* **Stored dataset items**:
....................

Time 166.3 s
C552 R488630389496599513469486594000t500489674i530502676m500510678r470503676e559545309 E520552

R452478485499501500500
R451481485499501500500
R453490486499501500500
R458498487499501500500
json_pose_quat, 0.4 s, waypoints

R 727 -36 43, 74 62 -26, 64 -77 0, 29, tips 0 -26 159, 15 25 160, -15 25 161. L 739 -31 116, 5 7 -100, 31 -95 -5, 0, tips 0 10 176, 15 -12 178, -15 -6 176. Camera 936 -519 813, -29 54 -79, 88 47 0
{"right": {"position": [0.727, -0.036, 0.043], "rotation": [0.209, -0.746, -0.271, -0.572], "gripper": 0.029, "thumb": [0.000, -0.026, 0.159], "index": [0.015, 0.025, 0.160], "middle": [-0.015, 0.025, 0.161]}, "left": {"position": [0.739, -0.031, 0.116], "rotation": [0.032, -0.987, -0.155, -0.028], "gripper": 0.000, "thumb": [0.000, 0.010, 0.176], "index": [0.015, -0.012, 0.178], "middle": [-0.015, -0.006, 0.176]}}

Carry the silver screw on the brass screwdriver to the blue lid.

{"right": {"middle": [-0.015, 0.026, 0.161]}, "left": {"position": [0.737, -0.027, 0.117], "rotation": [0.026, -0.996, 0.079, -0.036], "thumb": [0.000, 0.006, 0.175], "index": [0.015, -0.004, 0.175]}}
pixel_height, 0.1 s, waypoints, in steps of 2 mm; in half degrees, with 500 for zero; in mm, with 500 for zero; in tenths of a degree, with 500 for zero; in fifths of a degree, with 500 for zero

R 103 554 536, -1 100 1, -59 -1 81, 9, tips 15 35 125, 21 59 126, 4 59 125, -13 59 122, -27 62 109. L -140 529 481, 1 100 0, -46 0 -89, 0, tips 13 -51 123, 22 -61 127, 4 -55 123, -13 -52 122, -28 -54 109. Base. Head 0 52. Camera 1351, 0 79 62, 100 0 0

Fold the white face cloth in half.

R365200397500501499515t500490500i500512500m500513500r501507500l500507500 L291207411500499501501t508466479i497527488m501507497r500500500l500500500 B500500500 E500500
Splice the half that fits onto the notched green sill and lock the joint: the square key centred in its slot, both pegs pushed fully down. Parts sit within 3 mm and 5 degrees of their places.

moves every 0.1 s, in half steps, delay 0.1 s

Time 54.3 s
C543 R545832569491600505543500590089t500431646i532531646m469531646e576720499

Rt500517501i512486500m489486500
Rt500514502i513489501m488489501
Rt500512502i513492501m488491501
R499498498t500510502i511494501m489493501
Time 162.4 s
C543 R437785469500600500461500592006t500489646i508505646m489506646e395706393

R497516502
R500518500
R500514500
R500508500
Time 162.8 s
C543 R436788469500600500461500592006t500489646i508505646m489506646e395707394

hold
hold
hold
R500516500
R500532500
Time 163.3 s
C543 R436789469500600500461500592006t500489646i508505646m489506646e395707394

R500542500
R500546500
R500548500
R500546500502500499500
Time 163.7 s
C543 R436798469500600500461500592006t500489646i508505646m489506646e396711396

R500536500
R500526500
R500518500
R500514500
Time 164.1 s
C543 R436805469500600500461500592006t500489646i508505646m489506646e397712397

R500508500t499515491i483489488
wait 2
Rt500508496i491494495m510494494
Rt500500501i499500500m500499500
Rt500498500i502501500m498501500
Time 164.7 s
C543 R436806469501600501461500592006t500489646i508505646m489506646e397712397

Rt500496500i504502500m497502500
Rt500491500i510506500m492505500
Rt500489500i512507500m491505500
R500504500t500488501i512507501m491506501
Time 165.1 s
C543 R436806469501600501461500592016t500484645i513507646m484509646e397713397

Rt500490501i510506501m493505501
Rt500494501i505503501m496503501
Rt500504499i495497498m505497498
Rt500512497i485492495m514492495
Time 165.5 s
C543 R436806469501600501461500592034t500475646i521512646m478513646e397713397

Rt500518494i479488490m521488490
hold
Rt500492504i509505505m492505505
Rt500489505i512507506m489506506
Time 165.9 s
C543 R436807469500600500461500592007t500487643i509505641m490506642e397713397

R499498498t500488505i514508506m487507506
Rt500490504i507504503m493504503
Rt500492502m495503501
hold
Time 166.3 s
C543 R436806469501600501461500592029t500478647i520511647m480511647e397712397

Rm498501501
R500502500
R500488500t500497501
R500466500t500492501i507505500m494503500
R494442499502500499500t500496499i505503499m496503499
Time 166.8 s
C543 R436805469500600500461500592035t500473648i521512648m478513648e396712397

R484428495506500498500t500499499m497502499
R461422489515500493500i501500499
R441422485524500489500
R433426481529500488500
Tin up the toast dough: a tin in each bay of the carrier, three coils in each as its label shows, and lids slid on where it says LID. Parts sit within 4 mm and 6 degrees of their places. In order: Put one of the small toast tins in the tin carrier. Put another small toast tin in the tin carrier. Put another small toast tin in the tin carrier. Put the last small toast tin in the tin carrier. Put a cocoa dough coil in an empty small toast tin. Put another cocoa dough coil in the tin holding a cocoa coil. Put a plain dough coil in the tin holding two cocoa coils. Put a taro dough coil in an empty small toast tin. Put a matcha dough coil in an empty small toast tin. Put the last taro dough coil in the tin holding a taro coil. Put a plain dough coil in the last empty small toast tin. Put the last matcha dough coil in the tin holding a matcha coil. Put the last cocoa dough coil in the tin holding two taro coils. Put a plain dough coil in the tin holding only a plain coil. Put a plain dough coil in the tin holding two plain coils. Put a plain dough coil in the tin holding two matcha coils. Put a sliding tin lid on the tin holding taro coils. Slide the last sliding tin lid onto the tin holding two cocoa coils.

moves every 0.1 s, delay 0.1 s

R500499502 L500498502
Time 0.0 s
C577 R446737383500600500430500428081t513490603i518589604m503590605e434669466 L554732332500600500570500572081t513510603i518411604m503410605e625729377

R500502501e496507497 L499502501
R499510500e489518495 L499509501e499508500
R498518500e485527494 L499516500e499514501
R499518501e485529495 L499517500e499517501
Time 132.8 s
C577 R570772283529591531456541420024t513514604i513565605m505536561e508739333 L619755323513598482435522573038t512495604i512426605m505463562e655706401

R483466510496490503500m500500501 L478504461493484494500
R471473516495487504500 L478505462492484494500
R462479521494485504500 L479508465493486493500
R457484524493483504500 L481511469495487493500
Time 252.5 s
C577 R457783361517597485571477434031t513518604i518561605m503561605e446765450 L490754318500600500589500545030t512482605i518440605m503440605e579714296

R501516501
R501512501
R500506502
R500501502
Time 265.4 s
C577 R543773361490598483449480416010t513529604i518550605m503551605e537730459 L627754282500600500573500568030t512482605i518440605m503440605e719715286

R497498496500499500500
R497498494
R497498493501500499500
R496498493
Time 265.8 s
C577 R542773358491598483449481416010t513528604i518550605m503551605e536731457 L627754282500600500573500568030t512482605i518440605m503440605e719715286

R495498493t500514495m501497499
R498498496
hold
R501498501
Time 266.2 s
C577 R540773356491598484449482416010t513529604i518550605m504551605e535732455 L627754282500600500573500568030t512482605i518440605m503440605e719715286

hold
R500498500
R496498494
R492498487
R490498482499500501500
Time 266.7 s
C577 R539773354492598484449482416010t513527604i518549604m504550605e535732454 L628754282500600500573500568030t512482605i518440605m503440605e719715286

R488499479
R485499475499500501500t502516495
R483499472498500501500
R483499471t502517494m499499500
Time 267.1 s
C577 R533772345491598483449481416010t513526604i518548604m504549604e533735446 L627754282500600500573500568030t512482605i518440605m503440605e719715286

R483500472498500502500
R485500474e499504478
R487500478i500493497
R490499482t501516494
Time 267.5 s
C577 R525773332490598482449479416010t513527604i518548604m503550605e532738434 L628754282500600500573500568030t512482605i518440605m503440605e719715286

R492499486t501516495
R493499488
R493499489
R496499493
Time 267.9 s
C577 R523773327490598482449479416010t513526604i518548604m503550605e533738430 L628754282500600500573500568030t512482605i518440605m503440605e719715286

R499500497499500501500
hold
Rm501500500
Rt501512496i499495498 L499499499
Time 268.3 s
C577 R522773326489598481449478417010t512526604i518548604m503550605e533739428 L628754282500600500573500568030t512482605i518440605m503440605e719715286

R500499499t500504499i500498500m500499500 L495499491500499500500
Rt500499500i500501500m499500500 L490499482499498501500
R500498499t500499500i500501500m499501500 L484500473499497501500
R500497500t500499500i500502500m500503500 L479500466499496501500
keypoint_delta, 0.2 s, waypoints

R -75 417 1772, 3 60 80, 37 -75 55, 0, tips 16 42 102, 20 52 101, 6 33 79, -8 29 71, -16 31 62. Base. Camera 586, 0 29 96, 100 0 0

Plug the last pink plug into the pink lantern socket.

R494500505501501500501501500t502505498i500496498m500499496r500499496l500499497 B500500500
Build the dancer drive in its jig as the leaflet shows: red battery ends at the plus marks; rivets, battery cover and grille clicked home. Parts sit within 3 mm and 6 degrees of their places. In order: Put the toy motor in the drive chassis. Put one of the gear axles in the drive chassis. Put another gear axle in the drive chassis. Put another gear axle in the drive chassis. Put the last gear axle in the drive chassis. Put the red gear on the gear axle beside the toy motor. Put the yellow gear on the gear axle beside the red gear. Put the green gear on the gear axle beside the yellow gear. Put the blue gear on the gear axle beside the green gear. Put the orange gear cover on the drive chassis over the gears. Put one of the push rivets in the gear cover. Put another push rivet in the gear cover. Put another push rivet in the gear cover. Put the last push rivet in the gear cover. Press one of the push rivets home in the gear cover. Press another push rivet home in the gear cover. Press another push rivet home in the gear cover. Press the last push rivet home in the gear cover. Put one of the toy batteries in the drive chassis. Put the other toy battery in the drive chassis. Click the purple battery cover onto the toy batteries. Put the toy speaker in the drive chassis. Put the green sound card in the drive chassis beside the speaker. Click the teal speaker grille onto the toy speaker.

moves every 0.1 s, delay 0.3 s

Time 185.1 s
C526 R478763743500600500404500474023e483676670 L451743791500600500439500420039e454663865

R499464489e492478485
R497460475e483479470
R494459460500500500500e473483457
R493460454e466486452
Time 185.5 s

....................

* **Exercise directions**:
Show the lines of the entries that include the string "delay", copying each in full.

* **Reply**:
moves every 0.1 s, in half steps, delay 0.1 s
moves every 0.1 s, delay 0.1 s
moves every 0.1 s, delay 0.3 s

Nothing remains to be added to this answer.